Data Processing Overview CSV Data Handling Pandas Basics DataFrames Data Filtering Aggregation & Grouping Data Cleaning & Wrangling NumPy Arrays Data Visualization Basics

Python/Data Processing/Numpy Arrays

🔢 Advanced NumPy — Scientific Computing Mastery

Master advanced indexing, broadcasting rules, and optimize numerical computations.

🎯 Advanced Indexing

import numpy as np

arr = np.arange(20).reshape(4, 5)

# Fancy indexing (integer arrays)
rows = np.array([0, 2, 3])
cols = np.array([1, 3, 4])
result = arr[rows, cols]  # Select (0,1), (2,3), (3,4)

# Boolean indexing with 2D conditions
mask = arr > 10
result = arr[mask]  # 1D array of values > 10

# Advanced boolean indexing
result = arr[(arr > 5) & (arr < 15)]

# Conditional indexing
result = np.where(arr > 10, arr, 0)  # Replace values

# Using np.ix_ for orthogonal indexing
rows = np.array([0, 2])
cols = np.array([1, 3, 4])
result = arr[np.ix_(rows, cols)]  # Orthogonal (2, 3) result

📊 Advanced Broadcasting

import numpy as np

# Broadcasting rules
a = np.array([[1, 2, 3]])        # (1, 3)
b = np.array([[1], [2], [3]])    # (3, 1)
result = a + b                     # (3, 3) via broadcasting

# Broadcasting examples
x = np.arange(4)                  # (4,)
y = np.arange(3).reshape(3, 1)    # (3, 1)
result = x + y                     # (3, 4)

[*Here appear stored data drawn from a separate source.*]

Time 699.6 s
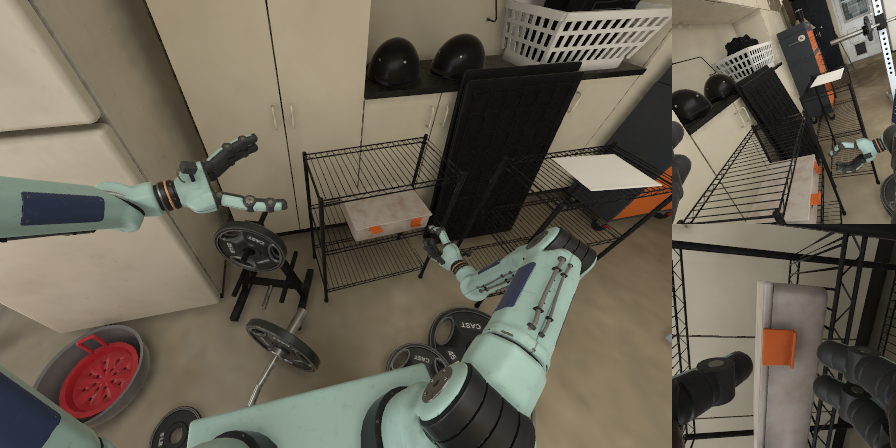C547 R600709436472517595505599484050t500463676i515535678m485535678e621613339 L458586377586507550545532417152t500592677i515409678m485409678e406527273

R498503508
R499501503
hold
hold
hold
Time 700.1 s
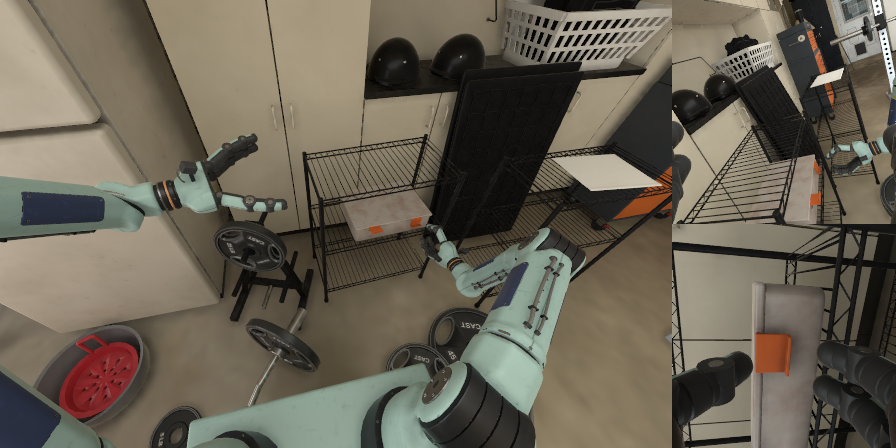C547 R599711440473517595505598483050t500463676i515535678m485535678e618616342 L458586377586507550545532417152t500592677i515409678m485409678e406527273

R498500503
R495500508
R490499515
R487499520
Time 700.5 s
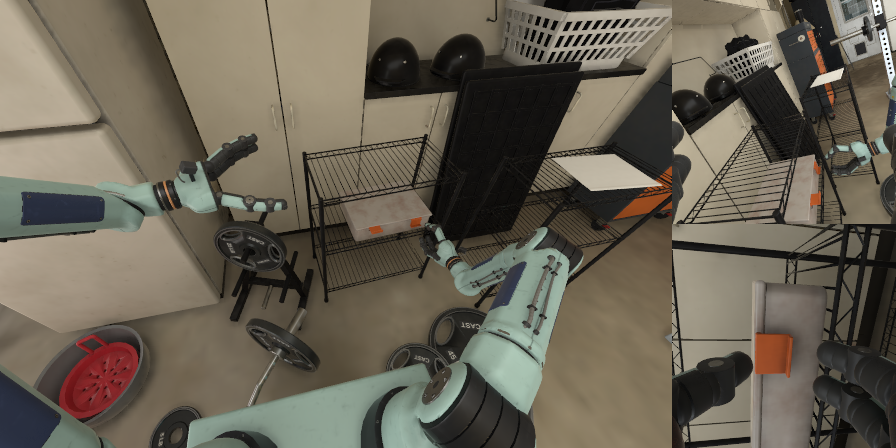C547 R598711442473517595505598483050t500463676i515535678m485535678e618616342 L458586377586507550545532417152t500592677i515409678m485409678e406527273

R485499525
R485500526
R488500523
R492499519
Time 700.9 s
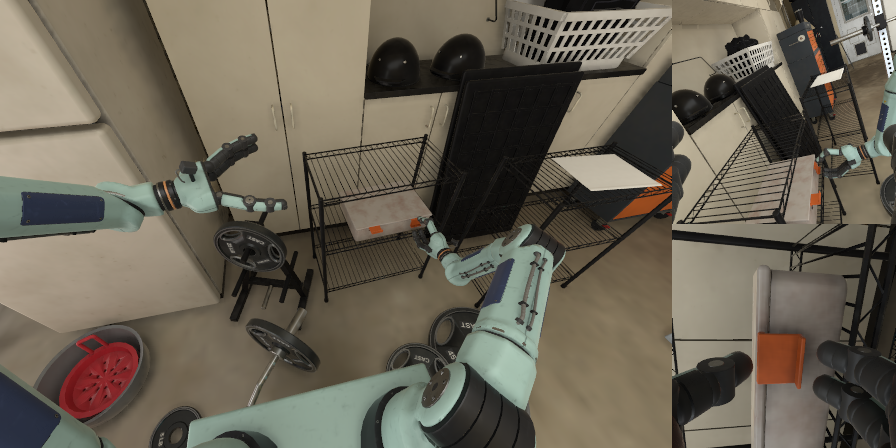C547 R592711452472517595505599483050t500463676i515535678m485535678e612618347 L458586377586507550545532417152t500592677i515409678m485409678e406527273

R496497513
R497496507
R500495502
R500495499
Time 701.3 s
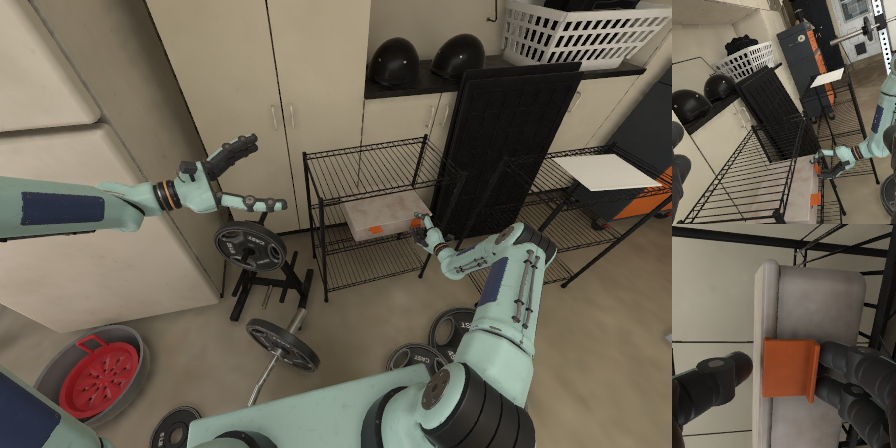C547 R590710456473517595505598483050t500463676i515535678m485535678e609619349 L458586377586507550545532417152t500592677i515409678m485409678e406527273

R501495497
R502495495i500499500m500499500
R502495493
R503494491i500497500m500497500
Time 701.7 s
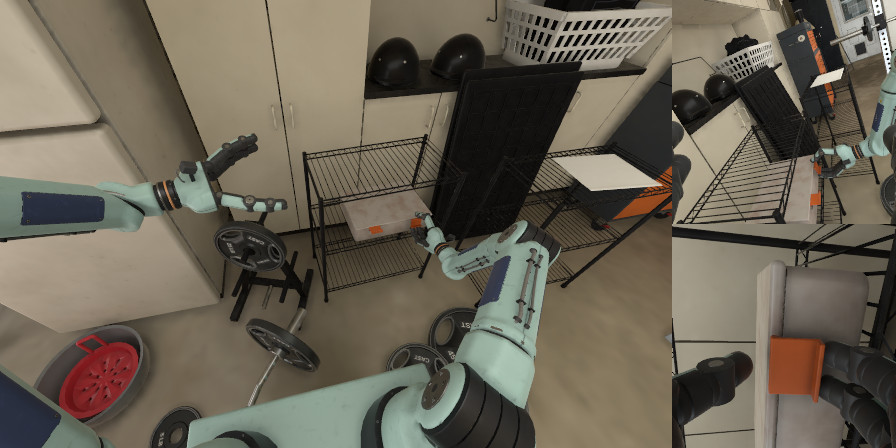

# Practical: normalize columns
data = np.array([[1, 10, 100],
                 [2, 20, 200],
                 [3, 30, 300]])

column_means = data.mean(axis=0)   # (3,)
normalized = data - column_means    # Broadcasting

🔄 Memory-Efficient Operations

import numpy as np

# Avoid copying data
original = np.arange(10)
view = original[2:5]               # View, not copy
view[0] = 999                       # Modifies original!

# Check if array owns data
print(view.flags['OWNDATA'])        # False

# Explicit copy
copy = original.copy()

# In-place operations
arr = np.arange(10)
arr *= 2                            # No new array created
arr += 10                           # No new array created

# Memory layout affects performance
arr_c = np.array([[1, 2], [3, 4]], order='C')  # Row-major (fast row iteration)
arr_f = np.array([[1, 2], [3, 4]], order='F')  # Column-major (fast column iteration)

# Using dtype to reduce memory
arr = np.array([1, 2, 3, 256], dtype=np.uint8)  # 1 byte per element

🎯 Universal Functions (ufuncs)

import numpy as np

arr = np.array([1, 2, 3, 4, 5])

# Built-in ufuncs
result = np.sqrt(arr)              # Element-wise sqrt
result = np.exp(arr)               # Element-wise exponential
result = np.log(arr)               # Element-wise natural log
result = np.sin(arr)               # Element-wise sine

# Ufunc methods
np.add.reduce(arr)                 # Sum (like reduce)
np.multiply.accumulate(arr)        # Cumulative product
np.add.outer(arr, arr)             # Outer product

# Custom ufunc
def custom_func(x, y):
    return x**2 + y**2

ufunc = np.frompyfunc(custom_func, 2, 1)
result = ufunc(np.array([1, 2, 3]), np.array([4, 5, 6]))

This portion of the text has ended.